Before Memmo my notes were scattered across PDFs. Now a workspace pulls everything into one place — I see exactly what's still left to study.
Hannah Arendt's rich and varied political thought is more influential today than ever before, due in part to the collapse of communism and the need for ideas that move beyond the old ideologies of the Cold War. As Dana Villa shows, however, Arendt's thought is often poorly understood, both because of its complexity and because her fame has made it easy for critics to write about what she is reputed to have said rather than what she actually wrote. Villa sets out to change that here, explaining clearly, carefully, and forcefully Arendt's major contributions to our understanding of politics, modernity, and the nature of political evil in our century.
Villa begins by focusing on some of the most controversial aspects of Arendt's political thought. He shows that Arendt's famous idea of the banality of evil--inspired by the trial of Adolf Eichmann--does not, as some have maintained, lessen the guilt of war criminals by suggesting that they are mere cogs in a bureaucratic machine. He examines what she meant when she wrote that terror was the essence of totalitarianism, explaining that she believed Nazi and Soviet terror served above all to reinforce the totalitarian idea that humans are expendable units, subordinate to the all-determining laws of Nature or History. Villa clarifies the personal and philosophical relationship between Arendt and Heidegger, showing how her work drew on his thought while providing a firm repudiation of Heidegger's political idiocy under the Nazis. Less controversially, but as importantly, Villa also engages with Arendt's ideas about the relationship between political thought and political action. He explores her views about the roles of theatricality, philosophical reflection, and public-spiritedness in political life. And he explores what relationship, if any, Arendt saw between totalitarianism and the "great tradition" of Western political thought. Throughout, Villa shows how Arendt's ideas illuminate contemporary debates about the nature of modernity and democracy and how they deepen our understanding of philosophers ranging from Socrates and Plato to Habermas and Leo Strauss.

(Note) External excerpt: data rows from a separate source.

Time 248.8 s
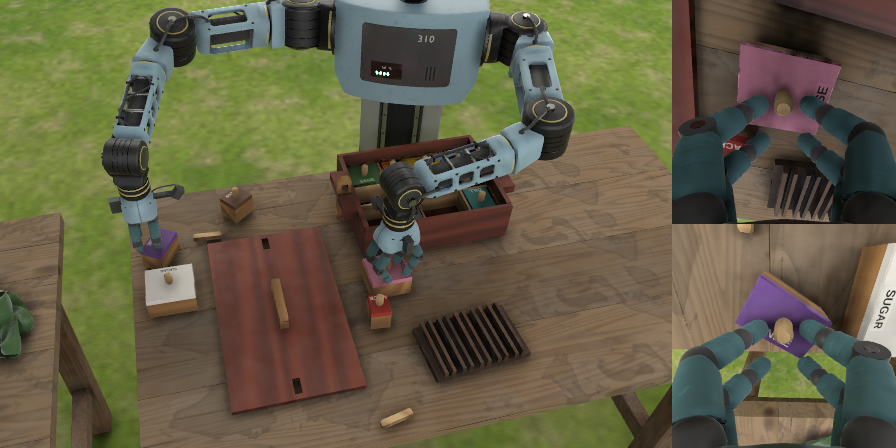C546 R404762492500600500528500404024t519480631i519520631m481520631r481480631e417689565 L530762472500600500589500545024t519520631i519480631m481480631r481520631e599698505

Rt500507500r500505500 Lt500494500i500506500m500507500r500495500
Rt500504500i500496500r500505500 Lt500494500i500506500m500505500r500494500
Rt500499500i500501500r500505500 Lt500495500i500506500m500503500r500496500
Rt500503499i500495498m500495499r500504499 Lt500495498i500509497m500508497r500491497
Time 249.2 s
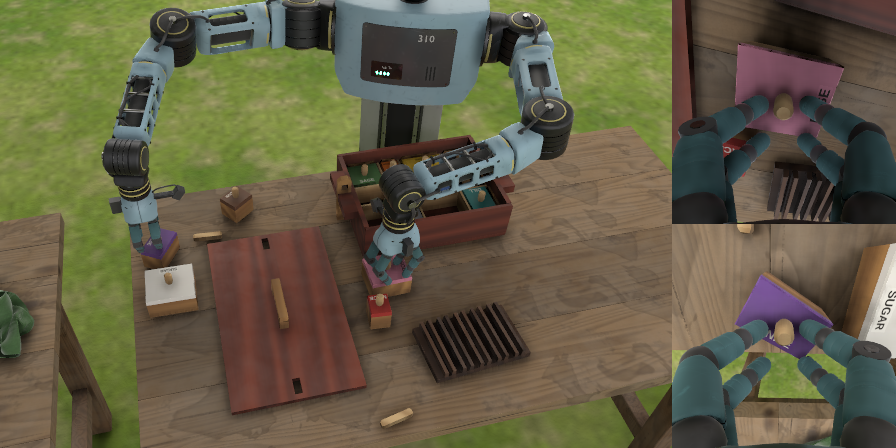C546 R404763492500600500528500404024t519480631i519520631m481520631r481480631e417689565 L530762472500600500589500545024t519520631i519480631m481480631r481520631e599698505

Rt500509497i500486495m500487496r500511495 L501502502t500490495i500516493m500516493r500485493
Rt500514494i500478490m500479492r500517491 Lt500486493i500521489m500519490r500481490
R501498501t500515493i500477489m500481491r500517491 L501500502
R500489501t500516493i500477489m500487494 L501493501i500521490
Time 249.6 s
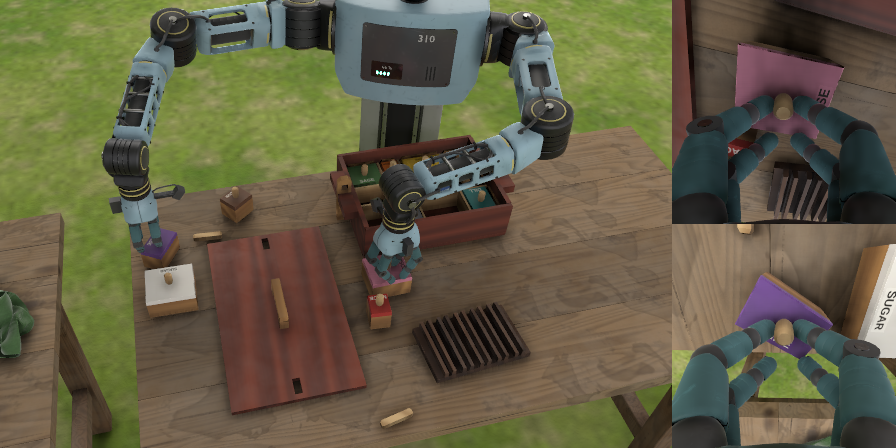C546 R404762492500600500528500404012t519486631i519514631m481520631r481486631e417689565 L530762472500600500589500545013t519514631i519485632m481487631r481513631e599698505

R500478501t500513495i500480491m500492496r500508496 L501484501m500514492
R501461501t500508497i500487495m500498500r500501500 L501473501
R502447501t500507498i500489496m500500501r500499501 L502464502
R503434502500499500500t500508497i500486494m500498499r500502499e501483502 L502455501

Direct, lucid, and powerfully argued, this is a much-needed analysis of the central ideas of one of the most influential political theorists of the twentieth century.
Before Memmo my notes were scattered across PDFs. Now a workspace pulls everything into one place — I see exactly what's still left to study.

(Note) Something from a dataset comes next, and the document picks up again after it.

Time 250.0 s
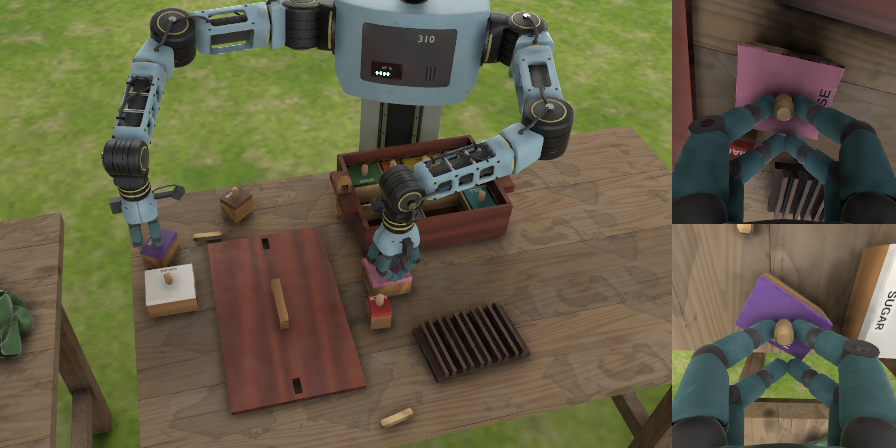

Memmo's summaries are gold before exams. I don't have to re-read 800 pages two weeks before — just the important parts.
The AI chat has saved me the night before an exam more than once. I just keep asking until I get it — no waiting on a study group to reply.
The quizzes hit exactly what I need to know. Memmo tracks what I get stuck on — so I only practice what's worth it.
Flashcards with spaced repetition are magic. Memmo knows when I'm about to forget something and brings it back.
The AI podcasts are my favorite. I listen on my way to school and get a recap without sitting at a computer.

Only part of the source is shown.